I have to admit I’ve never really paid much attention to ants.  I haven’t studied their living patterns as an adult and I wasn’t one of those kids who went out looking for ant hills to poke around at or try and fry one with a magnifying glass held up to the sun.  One of my more recent experiences with ants came when we were having a problem with some ants coming in our house through the side door.  We got a spray that we sprayed across the threshold that has pretty much kept them out ever since.  Usually they keep to their world and I keep to mine.  In the last few weeks I’ve come across a couple different statements about ants that have caught my attention. 
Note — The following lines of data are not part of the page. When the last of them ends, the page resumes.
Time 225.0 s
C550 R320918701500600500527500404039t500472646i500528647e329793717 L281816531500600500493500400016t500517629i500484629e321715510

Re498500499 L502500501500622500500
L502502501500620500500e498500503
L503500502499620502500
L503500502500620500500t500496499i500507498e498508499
One of them came from the book Cradle to Cradle.  It’s a book about how we can shift our focus in how we design everything from buildings to cars to shoes in a way that imitates the rest of nature where waste always equals food, a nutrient to help other things live, rather than waste equals toxic garbage dumps.  The authors give the example of the ant as a creature that is well adapted to its local environment.  Wherever ants show up, in all their 8 thousand different kinds, they enrich their environment and adapt to its peculiar features.  Their food economy allows them to store food them themselves, even as they recycle nutrients and by taking them deeper into the soil so plants and microorganisms can process them.  In their transportation economy they aerate soil around plant roots which lets water better penetrate the ground, helping plant life and reducing erosion.  To the argument that ants are too small to make a negative impact on the planet while humans are a massive, industrial species, the authors point out that it is estimated that all of the ants on the planet are equal to the body mass of all the humans on the planet, and yet they not only do no harm, but improve the systems they live in.  (Cradle to Cradle: Remaking the Way We Make Things, McDonough and Braungart, 2002)

The other statement I heard included ants but was about all insects.  If all insects were to die, or disappear, within 50 years, all the rest of life would die.  Or, at least, life as we know it, the complex life of plants and animals, would utterly collapse.

And if humans were to disappear, within 50 years, all of the rest of life would flourish.  Kind of sobering. 

The Proverb says that there are things on earth that are small, yet exceedingly wise.  Among these things being the ant.

This is not a sermon about ants.  I’ve already mentioned pretty much everything I know about them.  This is a message about wisdom, and the month of September will keep this common theme.  Wisdom as the art of living well.  Wisdom in action.  Wisdom in speech.  Wisdom in thought.  Wisdom as involving, at least in its most basic form, the reality of living a balanced life in this created order, one of the most urgent issues of our time.  But also, in its exalted form, Wisdom as something that exists for itself, something that is a direct emanation of God, the first of all God’s creations as Proverbs says (8:22).  Wisdom as the radiance of God that shines in every feature of creation, if we would just pay attention and look closer.  The practical and the mystical dimensions of wisdom.  So we’ll be dwelling on some Wisdom texts and pondering Wisdom together. 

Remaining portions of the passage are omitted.